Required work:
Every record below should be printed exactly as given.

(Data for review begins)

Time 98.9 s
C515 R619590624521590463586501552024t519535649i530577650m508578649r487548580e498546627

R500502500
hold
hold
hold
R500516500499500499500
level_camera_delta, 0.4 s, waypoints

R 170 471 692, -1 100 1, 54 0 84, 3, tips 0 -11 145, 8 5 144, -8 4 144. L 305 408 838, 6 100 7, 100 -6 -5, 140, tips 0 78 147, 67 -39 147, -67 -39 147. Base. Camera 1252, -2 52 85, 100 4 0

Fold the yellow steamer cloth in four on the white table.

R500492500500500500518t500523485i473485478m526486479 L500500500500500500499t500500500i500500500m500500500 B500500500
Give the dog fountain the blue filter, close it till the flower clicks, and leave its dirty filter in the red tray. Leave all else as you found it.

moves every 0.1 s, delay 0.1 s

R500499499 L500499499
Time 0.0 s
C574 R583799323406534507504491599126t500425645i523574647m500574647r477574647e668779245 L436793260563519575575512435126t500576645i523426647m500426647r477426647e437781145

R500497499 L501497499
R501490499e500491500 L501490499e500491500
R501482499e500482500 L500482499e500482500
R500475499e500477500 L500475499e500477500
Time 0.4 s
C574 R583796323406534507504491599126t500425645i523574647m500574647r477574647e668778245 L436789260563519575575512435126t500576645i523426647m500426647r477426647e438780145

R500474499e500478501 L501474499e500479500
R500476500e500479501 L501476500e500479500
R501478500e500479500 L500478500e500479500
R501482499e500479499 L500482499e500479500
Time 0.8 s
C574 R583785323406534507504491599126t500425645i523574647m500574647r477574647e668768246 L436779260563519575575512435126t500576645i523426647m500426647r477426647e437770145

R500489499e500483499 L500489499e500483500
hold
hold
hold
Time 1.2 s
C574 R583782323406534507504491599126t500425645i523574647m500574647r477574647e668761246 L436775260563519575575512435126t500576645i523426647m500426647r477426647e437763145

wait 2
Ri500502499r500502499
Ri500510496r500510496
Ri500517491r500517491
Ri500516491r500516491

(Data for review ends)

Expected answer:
Time 98.9 s
C515 R619590624521590463586501552024t519535649i530577650m508578649r487548580e498546627

R500502500
hold
hold
hold
R500516500499500499500
level_camera_delta, 0.4 s, waypoints

R 170 471 692, -1 100 1, 54 0 84, 3, tips 0 -11 145, 8 5 144, -8 4 144. L 305 408 838, 6 100 7, 100 -6 -5, 140, tips 0 78 147, 67 -39 147, -67 -39 147. Base. Camera 1252, -2 52 85, 100 4 0

Fold the yellow steamer cloth in four on the white table.

R500492500500500500518t500523485i473485478m526486479 L500500500500500500499t500500500i500500500m500500500 B500500500
Give the dog fountain the blue filter, close it till the flower clicks, and leave its dirty filter in the red tray. Leave all else as you found it.

moves every 0.1 s, delay 0.1 s

R500499499 L500499499
Time 0.0 s
C574 R583799323406534507504491599126t500425645i523574647m500574647r477574647e668779245 L436793260563519575575512435126t500576645i523426647m500426647r477426647e437781145

R500497499 L501497499
R501490499e500491500 L501490499e500491500
R501482499e500482500 L500482499e500482500
R500475499e500477500 L500475499e500477500
Time 0.4 s
C574 R583796323406534507504491599126t500425645i523574647m500574647r477574647e668778245 L436789260563519575575512435126t500576645i523426647m500426647r477426647e438780145

R500474499e500478501 L501474499e500479500
R500476500e500479501 L501476500e500479500
R501478500e500479500 L500478500e500479500
R501482499e500479499 L500482499e500479500
Time 0.8 s
C574 R583785323406534507504491599126t500425645i523574647m500574647r477574647e668768246 L436779260563519575575512435126t500576645i523426647m500426647r477426647e437770145

R500489499e500483499 L500489499e500483500
hold
hold
hold
Time 1.2 s
C574 R583782323406534507504491599126t500425645i523574647m500574647r477574647e668761246 L436775260563519575575512435126t500576645i523426647m500426647r477426647e437763145

wait 2
Ri500502499r500502499
Ri500510496r500510496
Ri500517491r500517491
Ri500516491r500516491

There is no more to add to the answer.